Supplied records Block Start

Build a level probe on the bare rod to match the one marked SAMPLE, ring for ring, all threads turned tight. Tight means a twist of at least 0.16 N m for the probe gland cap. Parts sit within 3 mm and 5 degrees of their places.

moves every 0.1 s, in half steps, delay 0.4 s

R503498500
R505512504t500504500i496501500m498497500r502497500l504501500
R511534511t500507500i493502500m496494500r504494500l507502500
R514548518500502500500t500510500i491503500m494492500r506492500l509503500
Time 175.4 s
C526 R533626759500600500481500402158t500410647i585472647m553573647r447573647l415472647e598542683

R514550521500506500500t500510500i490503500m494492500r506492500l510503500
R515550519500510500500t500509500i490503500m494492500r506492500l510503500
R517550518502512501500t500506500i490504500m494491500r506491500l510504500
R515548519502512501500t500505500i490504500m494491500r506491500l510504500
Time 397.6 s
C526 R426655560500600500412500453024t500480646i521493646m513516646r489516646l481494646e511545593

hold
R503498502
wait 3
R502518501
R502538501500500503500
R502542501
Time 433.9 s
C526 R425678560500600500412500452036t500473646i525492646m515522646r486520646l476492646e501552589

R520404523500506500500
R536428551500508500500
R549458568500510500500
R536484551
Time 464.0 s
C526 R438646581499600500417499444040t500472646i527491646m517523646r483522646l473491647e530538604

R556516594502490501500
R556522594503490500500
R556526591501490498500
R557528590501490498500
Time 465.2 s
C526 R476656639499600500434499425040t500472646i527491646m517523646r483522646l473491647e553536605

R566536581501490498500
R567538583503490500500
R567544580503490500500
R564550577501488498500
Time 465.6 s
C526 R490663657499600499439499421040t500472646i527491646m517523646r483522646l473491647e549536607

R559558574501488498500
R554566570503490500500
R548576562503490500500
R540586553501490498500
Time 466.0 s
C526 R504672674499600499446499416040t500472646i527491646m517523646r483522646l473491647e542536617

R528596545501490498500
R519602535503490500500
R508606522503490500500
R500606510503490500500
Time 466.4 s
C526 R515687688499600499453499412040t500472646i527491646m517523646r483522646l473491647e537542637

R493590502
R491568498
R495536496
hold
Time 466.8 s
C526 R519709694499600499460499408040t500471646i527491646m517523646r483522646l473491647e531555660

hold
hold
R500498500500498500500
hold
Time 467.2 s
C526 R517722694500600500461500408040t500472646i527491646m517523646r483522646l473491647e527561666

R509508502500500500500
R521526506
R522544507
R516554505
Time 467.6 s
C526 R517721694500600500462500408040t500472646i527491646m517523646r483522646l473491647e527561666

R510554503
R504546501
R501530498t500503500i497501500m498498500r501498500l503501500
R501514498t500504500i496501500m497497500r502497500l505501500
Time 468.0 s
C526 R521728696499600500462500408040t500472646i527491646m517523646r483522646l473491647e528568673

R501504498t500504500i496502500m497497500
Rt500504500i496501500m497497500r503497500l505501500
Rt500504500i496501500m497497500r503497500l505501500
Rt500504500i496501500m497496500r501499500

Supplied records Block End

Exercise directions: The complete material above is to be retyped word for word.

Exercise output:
Build a level probe on the bare rod to match the one marked SAMPLE, ring for ring, all threads turned tight. Tight means a twist of at least 0.16 N m for the probe gland cap. Parts sit within 3 mm and 5 degrees of their places.

moves every 0.1 s, in half steps, delay 0.4 s

R503498500
R505512504t500504500i496501500m498497500r502497500l504501500
R511534511t500507500i493502500m496494500r504494500l507502500
R514548518500502500500t500510500i491503500m494492500r506492500l509503500
Time 175.4 s
C526 R533626759500600500481500402158t500410647i585472647m553573647r447573647l415472647e598542683

R514550521500506500500t500510500i490503500m494492500r506492500l510503500
R515550519500510500500t500509500i490503500m494492500r506492500l510503500
R517550518502512501500t500506500i490504500m494491500r506491500l510504500
R515548519502512501500t500505500i490504500m494491500r506491500l510504500
Time 397.6 s
C526 R426655560500600500412500453024t500480646i521493646m513516646r489516646l481494646e511545593

hold
R503498502
wait 3
R502518501
R502538501500500503500
R502542501
Time 433.9 s
C526 R425678560500600500412500452036t500473646i525492646m515522646r486520646l476492646e501552589

R520404523500506500500
R536428551500508500500
R549458568500510500500
R536484551
Time 464.0 s
C526 R438646581499600500417499444040t500472646i527491646m517523646r483522646l473491647e530538604

R556516594502490501500
R556522594503490500500
R556526591501490498500
R557528590501490498500
Time 465.2 s
C526 R476656639499600500434499425040t500472646i527491646m517523646r483522646l473491647e553536605

R566536581501490498500
R567538583503490500500
R567544580503490500500
R564550577501488498500
Time 465.6 s
C526 R490663657499600499439499421040t500472646i527491646m517523646r483522646l473491647e549536607

R559558574501488498500
R554566570503490500500
R548576562503490500500
R540586553501490498500
Time 466.0 s
C526 R504672674499600499446499416040t500472646i527491646m517523646r483522646l473491647e542536617

R528596545501490498500
R519602535503490500500
R508606522503490500500
R500606510503490500500
Time 466.4 s
C526 R515687688499600499453499412040t500472646i527491646m517523646r483522646l473491647e537542637

R493590502
R491568498
R495536496
hold
Time 466.8 s
C526 R519709694499600499460499408040t500471646i527491646m517523646r483522646l473491647e531555660

hold
hold
R500498500500498500500
hold
Time 467.2 s
C526 R517722694500600500461500408040t500472646i527491646m517523646r483522646l473491647e527561666

R509508502500500500500
R521526506
R522544507
R516554505
Time 467.6 s
C526 R517721694500600500462500408040t500472646i527491646m517523646r483522646l473491647e527561666

R510554503
R504546501
R501530498t500503500i497501500m498498500r501498500l503501500
R501514498t500504500i496501500m497497500r502497500l505501500
Time 468.0 s
C526 R521728696499600500462500408040t500472646i527491646m517523646r483522646l473491647e528568673

R501504498t500504500i496502500m497497500
Rt500504500i496501500m497497500r503497500l505501500
Rt500504500i496501500m497497500r503497500l505501500
Rt500504500i496501500m497496500r501499500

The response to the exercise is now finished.